Louis schaute sich in seinem Garten um.

Der kleine, grüne Fleck hinter dem Haus hatte ihm das Leben gemacht – ihm und Herta. Sie waren noch keine zwei Jahre verheiratet gewesen – Herta eben im siebten Monat schwanger –, als ein Arbeitskollege Louis auf das Häuschen in der Siedlung aufmerksam machte: «Es ist nichts Grossartiges. Aber du hast deine eigenen vier Wände. Und noch wichtiger: einen Garten dahinter – ein kleines Tummelfeld für deinen Buben. Hier kann er mal Fussball spielen …»

Es wurde ein Mädchen. Aber dennoch ihr Haus. Louis wuchtete ein Drittel des grünen Landes in einen Gemüsegarten um: «Lucie soll nur gesunde Kost essen!»

Als Lucie aus dem Haus zog, war alles plötzlich viel zu gross. Vor allem der Garten. Es war die Zeit der Mikrowelle und Tiefkühl-Pizzas. Wer wollte da noch lange Gemüse rüsten und waschen. Louis und Herta beschlossen, den Gemüse-Teil auf Blumen umzupolen: Wicken, Sonnenblumen, Rosen. Es war eine gute Ehe. Harmlos. Aber mit dem wunderbaren Zauber des gegenseitigen Verstehens – ohne lange reden zu müssen.

Abend für Abend sassen die beiden im Garten auf ihrer Holzbank. Sie waren stolz auf ihre Blumen – ja, alles wäre friedlich und in Ordnung gewesen, wenn Herta nicht plötzlich den Spleen mit dem Rhododendron gehabt hätte. Sie war ihm im Gartencenter begegnet – und 20 prächtige, scharlachrote Blüten hatten ihr zugenickt: «Nimm uns mit … nimm uns mit …»

Als sie den Busch aus dem Kleinwagen hievte, war Louis erstmals auf hundert: «… sag, dass das nicht wahr ist.
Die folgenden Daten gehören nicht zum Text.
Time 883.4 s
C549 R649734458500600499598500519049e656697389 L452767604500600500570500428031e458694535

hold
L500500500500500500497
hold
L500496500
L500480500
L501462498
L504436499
EIN RHODODENDRON! Zu heiss angetrieben! Wir sind hier doch nicht in Südirland …» Sie reagierte etwas gereizt: «DARF ICH VIELLEICHT AUCH EINMAL MEIN EIGENES BLUMIGES FREUDELI HABEN?!»

Schweigen. Dann beharrlich: «Aber Rhododendren brauchen saure Böden …» Ok. Ihr Gartenboden war es nicht. Aber Louis. Herta musste den Busch selber einpflanzen. Nach einer Woche fielen die Blüten, wie die Köpfe in der Revolution.

«Bitte!», sagte Louis.

WENN SIE ETWAS HASSTE, DANN SEINE RECHTHABEREI!

Im nächsten Jahr schaute sie immer wieder heimlich, ob sich irgendwo zwischen den grünen Blättern kleine Knospen bilden würden. «Gib’s schon auf!», höhnte Louis von der Küchenterrasse. Dann: «Ich hab’s ja gleich gesagt!» Jahrelang sassen sie nun im Garten – wie immer. Und doch nicht mehr so , wie es mal war.

Sie schauten zu den Blumen. Und übersahen bewusst den immer grünen Strauch, der nie blühen wollte. Nur einmal noch hatte Louis zu Herta auf der Bank gesagt: «Es war herausgeworfenes Geld!» Es kam keine Antwort mehr. Er hatte das letzte Wort gehabt. Seit neun Monaten sass er nun alleine da. Abend für Abend redete er mit Herta – über vieles, das noch hätte gesagt werden sollen. So auch jetzt: «Du kannst mich doch nicht einfach so zurücklassen … Das Einzige, das mir als Trost blieb, ist dein Rhododendronbusch.

DAS BIST DU – eigenwillig, schön, stolz, all das, was ich an dir so liebte …» Als Louis am Tag darauf das Vogelhaus ausbürstete, kam die Nachbarin, eine alte Tratsche, an den Zaun: «Hallo, hallo Herr Nachbar – so ein prächtiger Frühlingstag heute … und Ihr Rhododendron hat sich ein wahres Festkleid übergestreift!»

Louis kehrte sich abrupt zu Hertas Busch um. Zwischen all den Blättern zeigten sich hunderte von scharlachroten Blüten. Am andern Tag wusste die Nachbarin in der Bäckerei herumzuposaunen: «… und da hockt er auf dieser alten Holzbank, schaut in diesen vergammelten Rhododendron-Busch und heult wie ein altes Mädchen.

Soll einer noch die Männer kapieren!»